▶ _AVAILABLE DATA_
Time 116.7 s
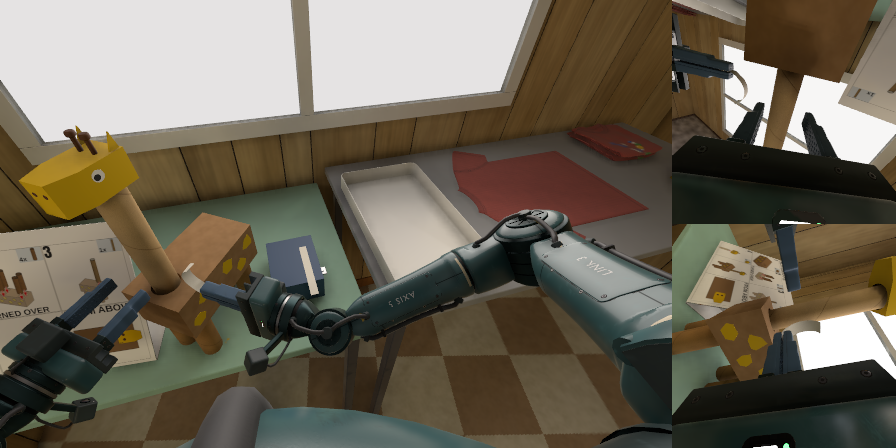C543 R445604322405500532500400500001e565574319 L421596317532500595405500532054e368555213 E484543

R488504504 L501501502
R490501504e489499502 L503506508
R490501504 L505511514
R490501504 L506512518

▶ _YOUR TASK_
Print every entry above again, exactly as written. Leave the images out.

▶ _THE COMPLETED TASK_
Time 116.7 s
C543 R445604322405500532500400500001e565574319 L421596317532500595405500532054e368555213 E484543

R488504504 L501501502
R490501504e489499502 L503506508
R490501504 L505511514
R490501504 L506512518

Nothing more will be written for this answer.